There is a Uniform Child Support Formula in Michigan that binds courts in making child support determinations.
Child support is predominantly determined based on the income of each party and the amount of overnights each spends with the children. All income is counted in child support including: base pay, overtime, flextime, bonuses, housing allotments, etc. If a parent has significant changes in income in recent years, it is common for our judges to take an average of the past three years.
Clients commonly ask if child support can be negotiated. The answer is not easy. Some judges will allow parties to agree upon an amount and will sign a Uniform Child Support Order that they consent to. Other judges will only deviate from the state formula upon a compelling set of circumstances. Our firm can advise you how your judge will handle each situation.
Another frequent question by clients is the matter of “imputing” income to one parent. A trial court has the discretion to impute income to a party when they voluntarily reduce or eliminate income or when it finds that a party has a voluntarily unexercised ability to earn.

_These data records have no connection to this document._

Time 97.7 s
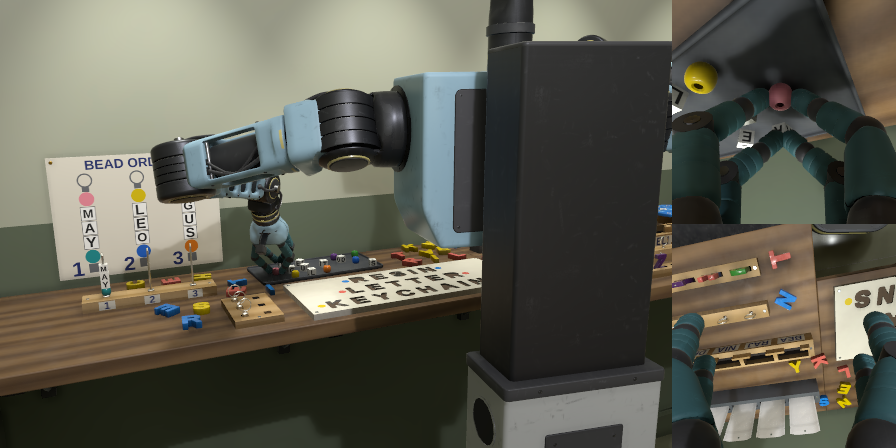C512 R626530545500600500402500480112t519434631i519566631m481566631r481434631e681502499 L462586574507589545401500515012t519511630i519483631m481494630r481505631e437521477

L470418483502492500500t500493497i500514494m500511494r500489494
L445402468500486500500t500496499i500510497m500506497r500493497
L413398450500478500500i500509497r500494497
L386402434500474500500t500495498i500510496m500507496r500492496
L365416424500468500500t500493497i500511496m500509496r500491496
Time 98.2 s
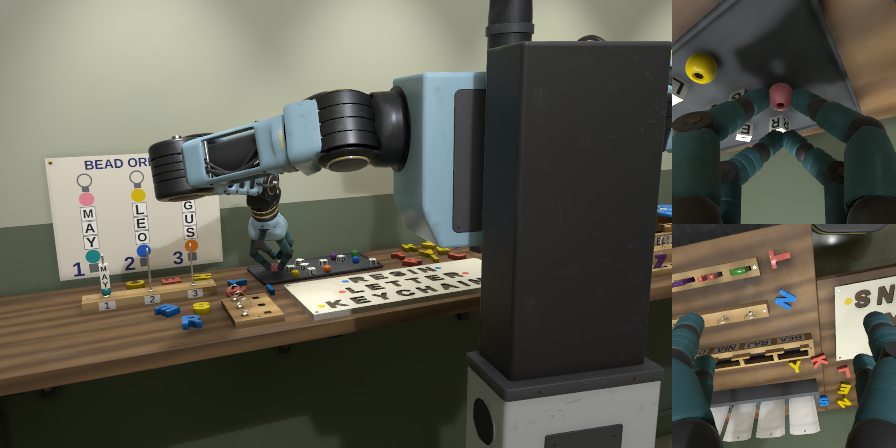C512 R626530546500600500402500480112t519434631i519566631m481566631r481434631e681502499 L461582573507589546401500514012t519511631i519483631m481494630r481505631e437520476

Stallworth v. Stallworth, 275 Mich.App 282, 285; 738 NW2d 264 (2007). However, the court cannot impute income based on speculation or emotional theories on what a party’s income should be or could be. Loutts v. Loutts, 826 N.W.2d 152 (2012). “Generalized assumptions” and “failing to articulate information about how each factor in Sec. 2.01 (G)(2) applies to a [party] having the actual ability and reasonable likelihood of earning the imputed income, or failing to state that a specific factor does not apply” is contrary to case law and courts will not impute income. Michigan Child Support Formula 2.01 (G)(4)(c).
If a parent is underemployed the court can impute income based on various factors such as, (1) Prior employment experience and history, including reasons for any termination or changes in employment, (2) Educational level and any special skills or training, (3) Physical and mental disabilities that may affect a parent’s ability to work, or to obtain or maintain gainful employment, (4) Availability for work (exclude periods when a parent could not work or seek work, e.g., hospitalization, incarceration, debilitating illness, etc.), (5) availability of opportunities to work in the local geographical area, (6) The prevailing wage rates and number of hours of available work in the local geographical area, (7) Diligence exercised in seeking appropriate employment, (8) Evidence that the parent in question is able to earn the imputed income, (9) personal history, including present marital status, present means of support, criminal record, ability to drive, and access to transportation, etc, (10) The presence of the parties’ children in the parent’s home and its impact on that parent’s earnings, (11) Whether there has been a significant reduction in income compared to the period that preceded the filing of the initial complaint or the motion for modification.
Our firm has argued many cases involving the theory of imputed income. Commonly, if one parent is not working and is healthy, they will be imputed at minimum wage. To go beyond that, the Court will look at all relevant factors while paying special attention to a parent’s work history and education. Said differently, you can’t simply “quit” your job to avoid support – nor does that make sense.
As part of child support, a parent will get credit for having other children they support with another parent and health care costs. Child support only goes back to the date of filing. If you are not receiving child support, an immediate filing is of vital importance. Along these lines, if you have had an involuntarily reduction in income, the court can only give you relief on your child support from the date you file your request to modify support.